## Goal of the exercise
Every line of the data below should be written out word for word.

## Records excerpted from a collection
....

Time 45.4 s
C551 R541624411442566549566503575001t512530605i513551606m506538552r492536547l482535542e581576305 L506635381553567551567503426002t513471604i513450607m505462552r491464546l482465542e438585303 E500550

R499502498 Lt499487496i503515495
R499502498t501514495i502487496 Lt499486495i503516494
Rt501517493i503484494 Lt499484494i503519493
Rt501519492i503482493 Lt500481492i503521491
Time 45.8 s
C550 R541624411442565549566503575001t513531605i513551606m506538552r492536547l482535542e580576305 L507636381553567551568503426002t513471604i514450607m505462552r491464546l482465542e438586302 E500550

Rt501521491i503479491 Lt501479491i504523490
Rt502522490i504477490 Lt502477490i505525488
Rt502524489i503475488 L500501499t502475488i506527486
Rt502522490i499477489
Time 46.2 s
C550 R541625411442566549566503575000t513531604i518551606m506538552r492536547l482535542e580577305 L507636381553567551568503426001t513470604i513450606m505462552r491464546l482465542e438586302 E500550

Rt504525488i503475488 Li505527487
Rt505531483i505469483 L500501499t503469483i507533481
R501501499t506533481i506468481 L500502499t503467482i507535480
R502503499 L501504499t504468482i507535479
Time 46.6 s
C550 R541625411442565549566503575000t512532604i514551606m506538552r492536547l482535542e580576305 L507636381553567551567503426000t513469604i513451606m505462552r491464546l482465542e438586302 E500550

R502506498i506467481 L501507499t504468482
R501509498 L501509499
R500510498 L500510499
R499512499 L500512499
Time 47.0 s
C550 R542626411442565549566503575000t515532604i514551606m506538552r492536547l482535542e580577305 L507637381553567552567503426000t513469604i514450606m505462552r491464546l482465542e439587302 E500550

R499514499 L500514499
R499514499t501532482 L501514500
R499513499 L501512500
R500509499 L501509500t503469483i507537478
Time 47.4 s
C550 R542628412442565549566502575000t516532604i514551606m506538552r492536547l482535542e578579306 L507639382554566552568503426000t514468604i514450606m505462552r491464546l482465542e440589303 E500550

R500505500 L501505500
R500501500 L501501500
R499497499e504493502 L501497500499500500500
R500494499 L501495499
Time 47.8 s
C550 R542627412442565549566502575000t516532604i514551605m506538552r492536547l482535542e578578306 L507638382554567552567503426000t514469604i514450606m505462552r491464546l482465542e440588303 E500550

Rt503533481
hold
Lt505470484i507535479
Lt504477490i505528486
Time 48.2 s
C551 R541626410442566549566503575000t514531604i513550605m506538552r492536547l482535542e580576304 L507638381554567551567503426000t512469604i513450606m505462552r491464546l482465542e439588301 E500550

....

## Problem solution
Time 45.4 s
C551 R541624411442566549566503575001t512530605i513551606m506538552r492536547l482535542e581576305 L506635381553567551567503426002t513471604i513450607m505462552r491464546l482465542e438585303 E500550

R499502498 Lt499487496i503515495
R499502498t501514495i502487496 Lt499486495i503516494
Rt501517493i503484494 Lt499484494i503519493
Rt501519492i503482493 Lt500481492i503521491
Time 45.8 s
C550 R541624411442565549566503575001t513531605i513551606m506538552r492536547l482535542e580576305 L507636381553567551568503426002t513471604i514450607m505462552r491464546l482465542e438586302 E500550

Rt501521491i503479491 Lt501479491i504523490
Rt502522490i504477490 Lt502477490i505525488
Rt502524489i503475488 L500501499t502475488i506527486
Rt502522490i499477489
Time 46.2 s
C550 R541625411442566549566503575000t513531604i518551606m506538552r492536547l482535542e580577305 L507636381553567551568503426001t513470604i513450606m505462552r491464546l482465542e438586302 E500550

Rt504525488i503475488 Li505527487
Rt505531483i505469483 L500501499t503469483i507533481
R501501499t506533481i506468481 L500502499t503467482i507535480
R502503499 L501504499t504468482i507535479
Time 46.6 s
C550 R541625411442565549566503575000t512532604i514551606m506538552r492536547l482535542e580576305 L507636381553567551567503426000t513469604i513451606m505462552r491464546l482465542e438586302 E500550

R502506498i506467481 L501507499t504468482
R501509498 L501509499
R500510498 L500510499
R499512499 L500512499
Time 47.0 s
C550 R542626411442565549566503575000t515532604i514551606m506538552r492536547l482535542e580577305 L507637381553567552567503426000t513469604i514450606m505462552r491464546l482465542e439587302 E500550

R499514499 L500514499
R499514499t501532482 L501514500
R499513499 L501512500
R500509499 L501509500t503469483i507537478
Time 47.4 s
C550 R542628412442565549566502575000t516532604i514551606m506538552r492536547l482535542e578579306 L507639382554566552568503426000t514468604i514450606m505462552r491464546l482465542e440589303 E500550

R500505500 L501505500
R500501500 L501501500
R499497499e504493502 L501497500499500500500
R500494499 L501495499
Time 47.8 s
C550 R542627412442565549566502575000t516532604i514551605m506538552r492536547l482535542e578578306 L507638382554567552567503426000t514469604i514450606m505462552r491464546l482465542e440588303 E500550

Rt503533481
hold
Lt505470484i507535479
Lt504477490i505528486
Time 48.2 s
C551 R541626410442566549566503575000t514531604i513550605m506538552r492536547l482535542e580576304 L507638381554567551567503426000t512469604i513450606m505462552r491464546l482465542e439588301 E500550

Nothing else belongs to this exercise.